In Stine lässt sich Pauline Pittelkow zwar die Protektion und Anzüglichkeiten ihres gräflichen Gönners gefallen, aber weder Ehre noch Ehrbarkeit abkaufen. Die Soupers in ihrer rustikal gehaltenen Wohnung an der Invalidenstraße soll es bitte schön geben, doch dürfen es nur Abende des Amüsements, nicht des Amourösen sein.

Mit Gestalten wie diesen beruft sich Fontane auf das Stolze und moralisch Würdige der kleinen Bürger, die das Manierliche und Unbefleckte ihrer Reputation zu achten wissen. Wer aus dieser Kaste zum Unbotmäßigen verführt oder dessen angeklagt wird, der wehrt sich mit Hingabe. So fährt die Pittelkow dem Grafen gehörig in die Parade, als der die Schwester Ernestine, genannt „Stine“, beschuldigt, sich eine Ehe mit seinem Neffen Waldemar erschleichen zu wollen. „So weit sind wir noch nicht, dass die Häuser Haldern und Pittelkow Arm in Arm ihr Jahrhundert in die Schranken fordern“, wettert der Patron und Pauline pariert: „Mein Stinechen ist kein Mächen, das sich an einen hängt oder mit Gewalt einen rankratzt, Graf oder nich, un hat’s auch nich nötig. Die krieg schon einen.“ Es sei ihm wichtig, dass seine Nebenfiguren immer die Hauptsache sind, schreibt Fontane 1892 an den Literaturkritiker und Verleger Maximilian Harden, „in ‚Stine‘ nun schon gewiss, die Pittelkow ist mir als Figur viel wichtiger als die ganze Geschichte“.

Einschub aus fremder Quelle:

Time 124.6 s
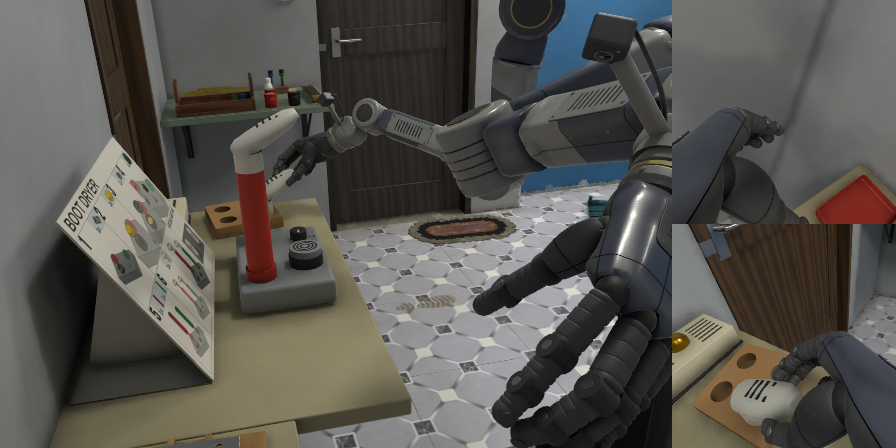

Mit diesen „Bediensteten“, ihrem unbestechlichen Realismus und Urteil widerruft Fontane – bewusst oder unbewusst – auch manches von dem, was er seinen Gestalten an anderer Stelle über das Verstiegene, selbstgerecht Beschränkte und Dummstolze der „Deutschen“ in den Mund legt. Dieses Volk sei „ohne Schliff, ohne Form“ lässt er in Vor dem Sturm ausgerechnet den Grafen Bninski schmähen, einen glühenden polnischen Patrioten (und das 1812, als Preußen noch immer als Verbündeter zweiter Klasse bei Napoleon an der Kette liegt). Niemals sei dieses Volk satt und zufrieden, so Bninski, es könne „nur eines, immer noch mehr haben, aber stets mit Tedeum, stets um Gott, um des Glaubens und anderer höchster Güter willen“. Die Annahme wäre vermessen, Fontanes „Domestiken“ seien dagegen vollends gefeit, doch alles in allem verkörpern sie einen wohltuenden Gegensatz zu Hochmut und Hoffart. Aus ihnen spricht die unwiderstehliche Macht gütiger Menschen und eines freien Herzens. Zum Ende des Romans Der Stechlin darf die kleine Agnes, ein unehelich geborenes Kind, Dubslav die ersten Frühlingsblumen aufs Totenbett legen. Der sie zu ihm führt, ist Engelke.